Custom application specific fields

idesk

  • idesk.documentType - Referencing the idesk specific documentType. This can be used as a search facet.
  • idesk.documentCategory - Referencing the idesk specific documentCategory. Can be used as a search facet.
  • idesk.documentSubcategory - Referencing the idesk specific documentSubcategory. Can be used as a search facet.
  • idesk.documentClassification - Referencing the idesk specific documentClassification. Can be used as a search facet.
  • idesk.subjectAreaId - Referencing the idesk specific subjectAreaId.
  • idesk.isRoot - Referencing the idesk specific isRoot element. Can be used as a search facet.
  • idesk.quickSearchField
  • idesk.rootId - Referencing the idesk specific rootId.

portals

  • portals.category - Referencing the portals specific category element. Can be used as search facet.
  • portals.subcategory - Referencing the portals specific subcategory element. Can be used as search facet.
  • portals.visibleInSuite

academy

  • academy.subjectArea - Referencing the academy specific subjectArea element. Can be used as search facet.

haufeshop

  • haufeshop.mediaType - Referencing the portals specific category element. Can be used as search facet.
  • haufeshop.topProduct

hot

  • hot.category_title
  • hot.category_id
  • hot.parent_category_id
  • hot.sold_out

Local Field References

Local field references are used to bind names to locations within content hub documents and to specify the relative relevance weight associated with these locations, respectively. These names can then be used to specify scopes of full-text queries in Search Expressions.

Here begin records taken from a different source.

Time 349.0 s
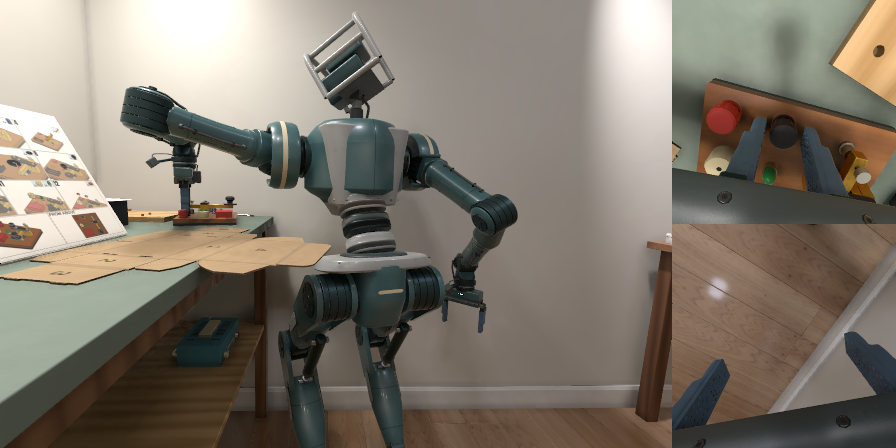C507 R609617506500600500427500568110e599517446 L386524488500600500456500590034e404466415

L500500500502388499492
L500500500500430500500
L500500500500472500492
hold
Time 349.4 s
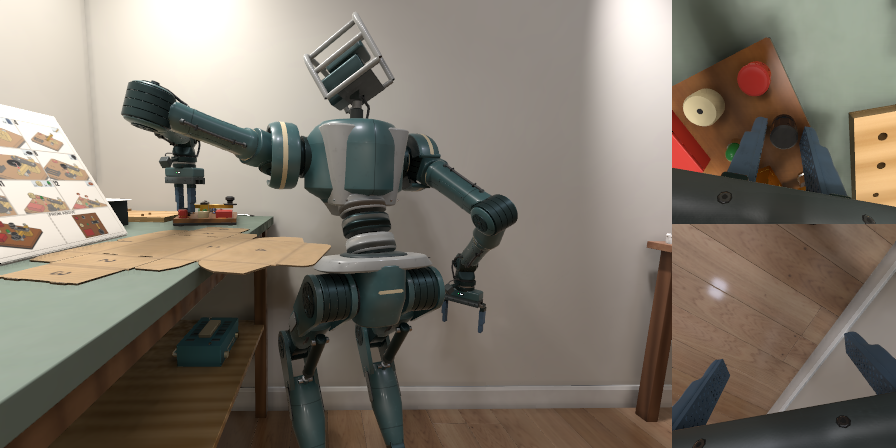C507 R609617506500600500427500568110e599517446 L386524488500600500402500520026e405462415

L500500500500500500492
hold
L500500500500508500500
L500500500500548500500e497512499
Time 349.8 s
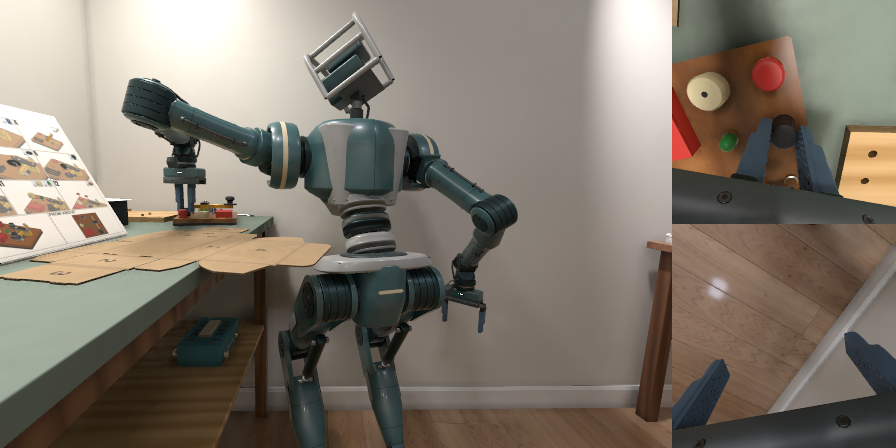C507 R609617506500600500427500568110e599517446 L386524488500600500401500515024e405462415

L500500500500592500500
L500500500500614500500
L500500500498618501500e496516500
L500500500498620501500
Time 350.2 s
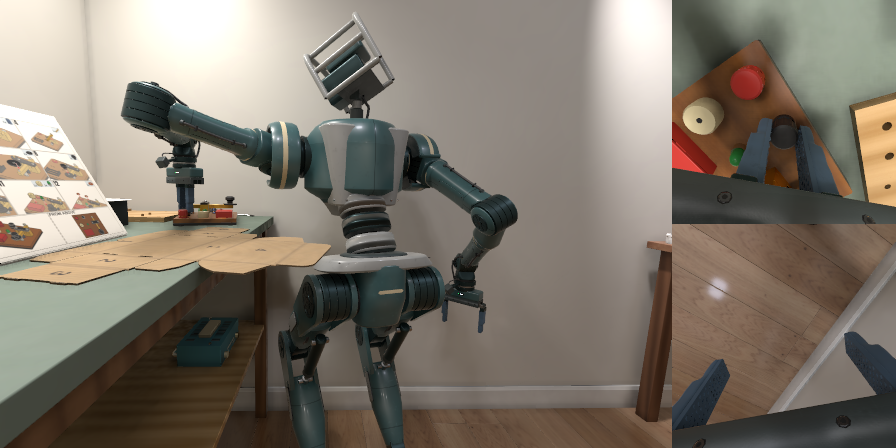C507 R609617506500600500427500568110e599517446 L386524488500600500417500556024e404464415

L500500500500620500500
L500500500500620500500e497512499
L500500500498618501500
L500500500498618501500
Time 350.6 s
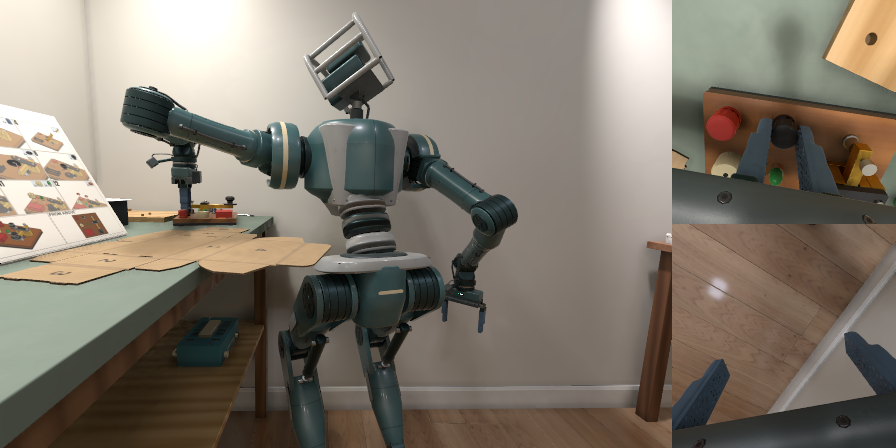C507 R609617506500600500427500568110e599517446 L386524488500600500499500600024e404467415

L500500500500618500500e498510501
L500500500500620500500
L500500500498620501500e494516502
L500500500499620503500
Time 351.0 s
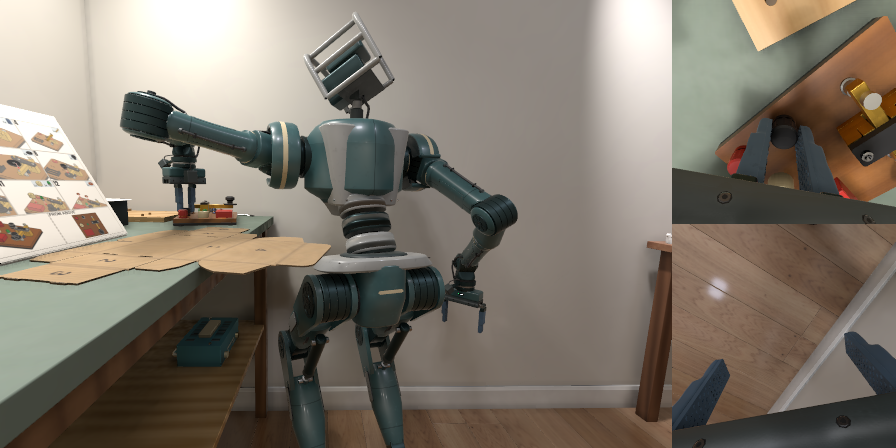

Each occurrence of the query parameter field defines a single local field reference. (Note that a search request can include an arbitrary number of field query parameters!)

The syntax of a local field reference is as follows (in EBNF syntax)

local-field-reference = reference-id ':' field-spec { sep field-spec } ;<1>

reference-id = ref-start-char ref-char\* ;<2> <3>

ref-start-char = letter | '\_' ; ref-char = digit | '-' | ref-start-char
; field-spec = field-name { ',' qualification } ;<4>

field-name = ? database field name, in practice an NCName ? ;<5>

qualification = weight ; 

weight = 'weight:' decimal ;<6> <7>

decimal = \[ '+' | '-' \] ( '0' | ( non-zero-digit digit\* )) \[ '.'
digit\* \] ; sep = ( ' ' | '+' ) { sep } ; letter = ? any of the
characters 'A' - 'Z' and 'a' - 'z' ? ; digit = '0' | non-zero-digit ;
non-zero-digit = '1' | '2' | '3' | '4' | '5' | '6' | '7' | '8' | '9'
  1. If more than one field specification is given, than the scope defined by this local field reference is the union of all specified fields (with their respective weights taken into account for the computation of relevance scores in case of matches).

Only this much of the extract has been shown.